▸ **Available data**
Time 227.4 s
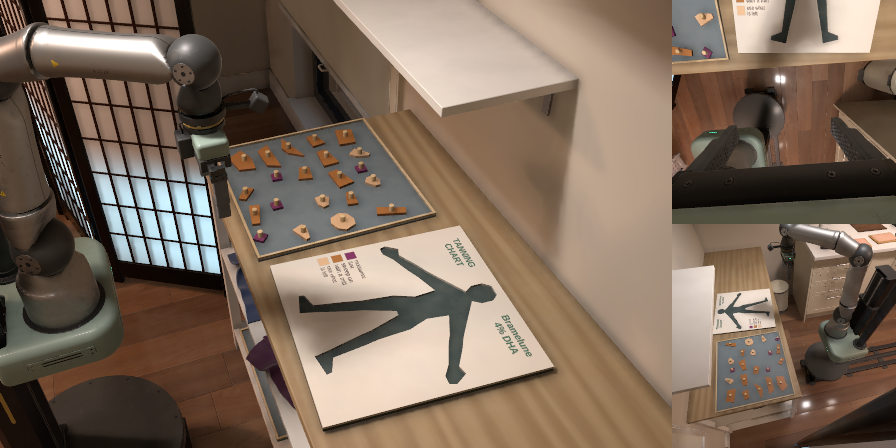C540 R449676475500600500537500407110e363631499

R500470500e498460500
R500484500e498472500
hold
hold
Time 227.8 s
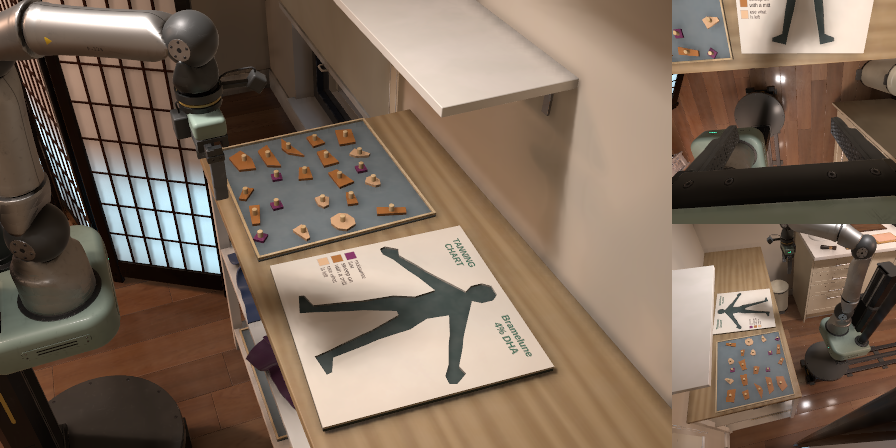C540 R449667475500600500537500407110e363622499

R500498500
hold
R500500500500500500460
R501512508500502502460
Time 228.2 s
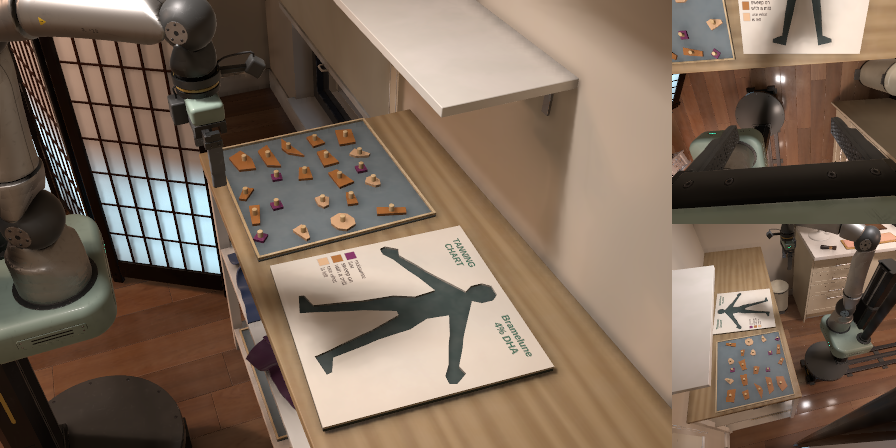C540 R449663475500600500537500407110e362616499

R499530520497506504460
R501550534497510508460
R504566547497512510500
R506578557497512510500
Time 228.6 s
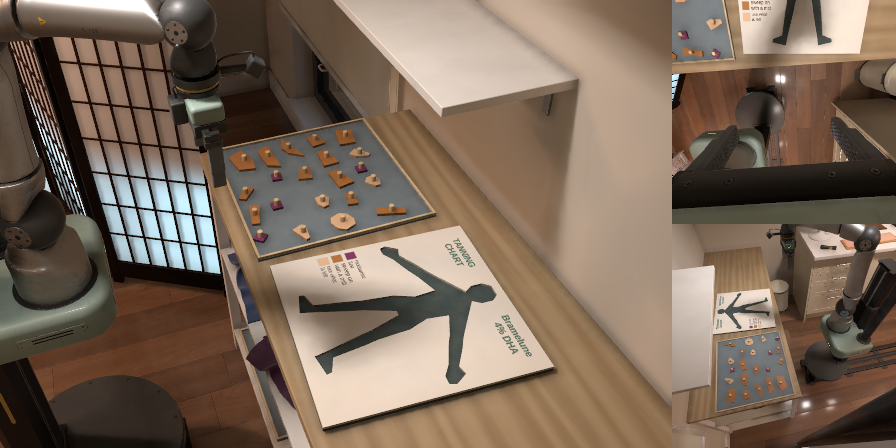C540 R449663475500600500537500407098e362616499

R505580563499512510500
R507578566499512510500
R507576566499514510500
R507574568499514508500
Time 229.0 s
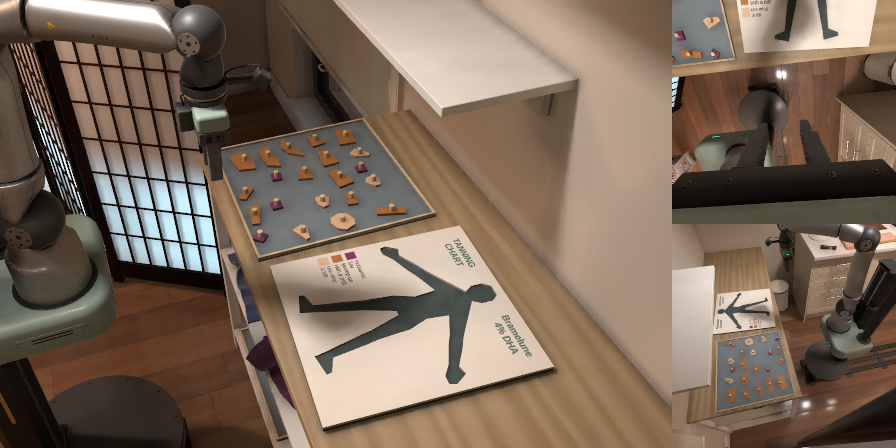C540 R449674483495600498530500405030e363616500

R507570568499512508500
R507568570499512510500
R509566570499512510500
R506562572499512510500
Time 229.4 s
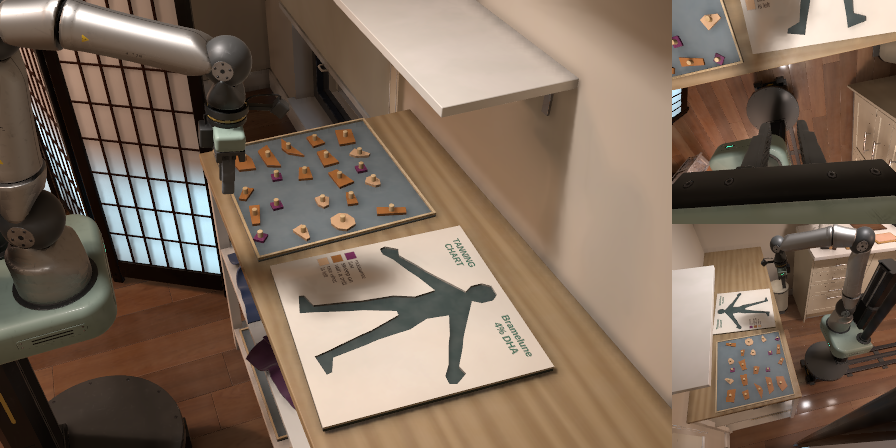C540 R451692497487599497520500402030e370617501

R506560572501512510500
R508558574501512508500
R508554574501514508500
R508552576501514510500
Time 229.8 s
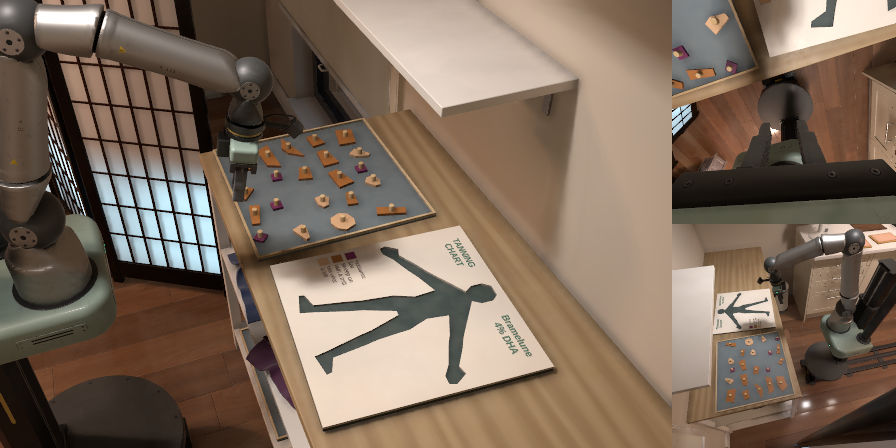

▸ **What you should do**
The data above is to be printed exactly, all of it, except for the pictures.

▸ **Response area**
Time 227.4 s
C540 R449676475500600500537500407110e363631499

R500470500e498460500
R500484500e498472500
hold
hold
Time 227.8 s
C540 R449667475500600500537500407110e363622499

R500498500
hold
R500500500500500500460
R501512508500502502460
Time 228.2 s
C540 R449663475500600500537500407110e362616499

R499530520497506504460
R501550534497510508460
R504566547497512510500
R506578557497512510500
Time 228.6 s
C540 R449663475500600500537500407098e362616499

R505580563499512510500
R507578566499512510500
R507576566499514510500
R507574568499514508500
Time 229.0 s
C540 R449674483495600498530500405030e363616500

R507570568499512508500
R507568570499512510500
R509566570499512510500
R506562572499512510500
Time 229.4 s
C540 R451692497487599497520500402030e370617501

R506560572501512510500
R508558574501512508500
R508554574501514508500
R508552576501514510500
Time 229.8 s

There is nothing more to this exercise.